Installation view from Akershus Art Center and the exhibition Hverdagskunst som verdenskunst – a selection from Guttorm Guttormsgaard’s archive. Photo: Istvan Virag.

Archive on the move

On 6 June, Akershus Art Center in Lillestrøm outside of Oslo opened a summer exhibition presenting a selection from Guttorm Guttormsgaard’s archive – a unique, highly eclectic collection of art, crafts, and other treasures. Last autumn, the eighty-year-old Norwegian artist donated his archive to a foundation currently led by art historian Ellef Prestsæter. Prestsæter sees the archive as a place for knowledge production, and while the archive is waiting for a permanent institutional home, the intention is to collaborate with a broad spectrum of other initiatives and institutions. Amongst current collaborators, he lists: the residency organisation Praksis; the Art Academy in Oslo; and Hospital Prison University Archive, an artist run space in Copenhagen. This autumn, the archive will also present an extensive programme at the Norwegian National Library. The presentation at Akershus Art Center is the latest in a string of recent projects highlighting the archive’s eclectic principles. Curated by Monica Holmen and Martina Petrelli, the exhibition juxtaposes works by acknowledged artists like Peder Balke, Lars Hertervig, Käthe Kollwitz, and Bendik Riis, alongside wooden birds carved by Soviet prisoners of war, landscape paintings by unknown artists, carpet beaters, and cigarette cases. Read the story in Norwegian here.

The National Museum Jamtli in Öresund, Sweden. Photo: The National Museum.

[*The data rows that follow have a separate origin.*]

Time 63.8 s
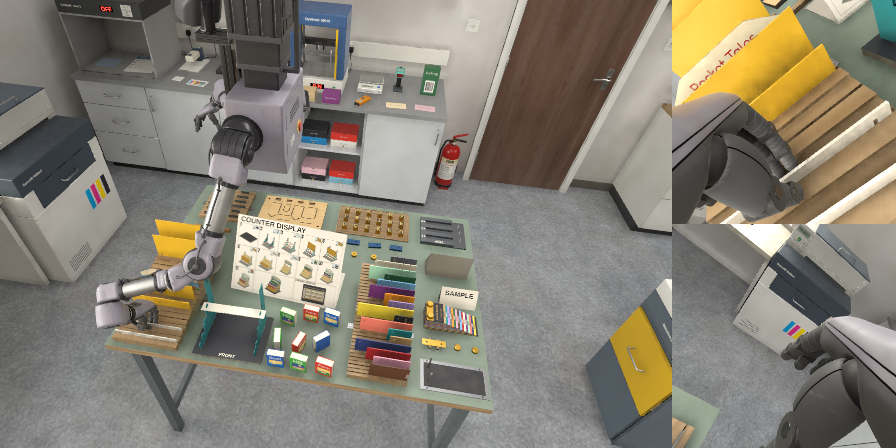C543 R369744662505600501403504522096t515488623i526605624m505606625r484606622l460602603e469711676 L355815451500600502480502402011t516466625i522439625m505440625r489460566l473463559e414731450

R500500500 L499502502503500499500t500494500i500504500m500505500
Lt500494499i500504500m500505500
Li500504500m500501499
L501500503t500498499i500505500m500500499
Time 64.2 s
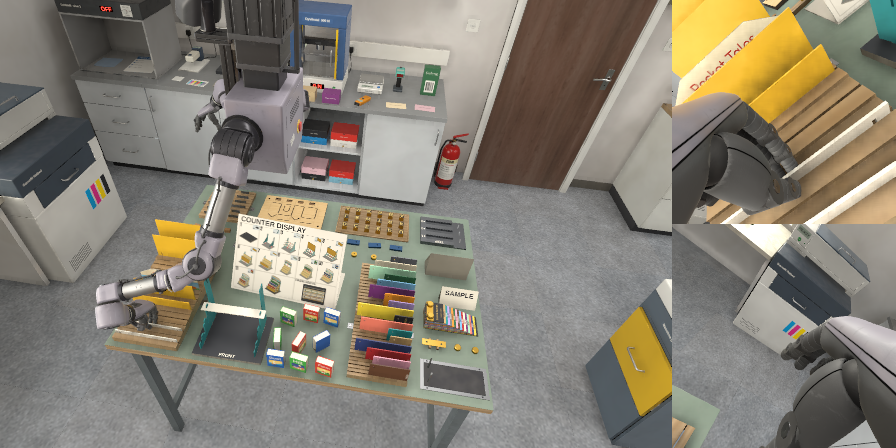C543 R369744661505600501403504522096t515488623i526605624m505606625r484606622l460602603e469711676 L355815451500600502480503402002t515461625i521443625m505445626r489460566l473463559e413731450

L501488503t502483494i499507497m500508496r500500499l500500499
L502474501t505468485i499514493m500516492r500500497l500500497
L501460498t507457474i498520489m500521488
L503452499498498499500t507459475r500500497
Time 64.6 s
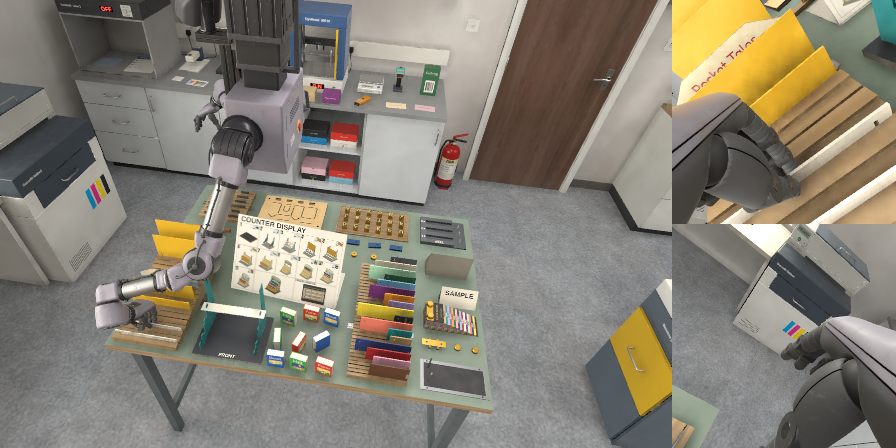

Uncertain future for the Swedish National Museum’s northern branch

Due to the Swedish National Museum’s financial struggles, there are fears mounting that the future of its new northern branch, Jamtli in Öresund, could be endangered. The Museum’s Jamtli property is currently mortgaged for 27 million SEK (2.8 million EUR), and to pull through financially last year the museum sold Ilya Repin’s painting Narcissus (1916), a decision that received much criticism. Head of the Jamtli Foundation, Karin Thomasson, told Swedish broadcaster SVT that the foundation is still waiting for a signed agreement with National Museum Director Susanna Petterson, and that it is not quite sure for how many years the agreement will run. For her part, Petterson claims that Jamtli is prioritised. “I understand that they are worried because of the National Museum’s financial problems – but the National Museum has certain priorities, and Jamtli in Östersund is on that list of priorities,” Petterson said to SVT.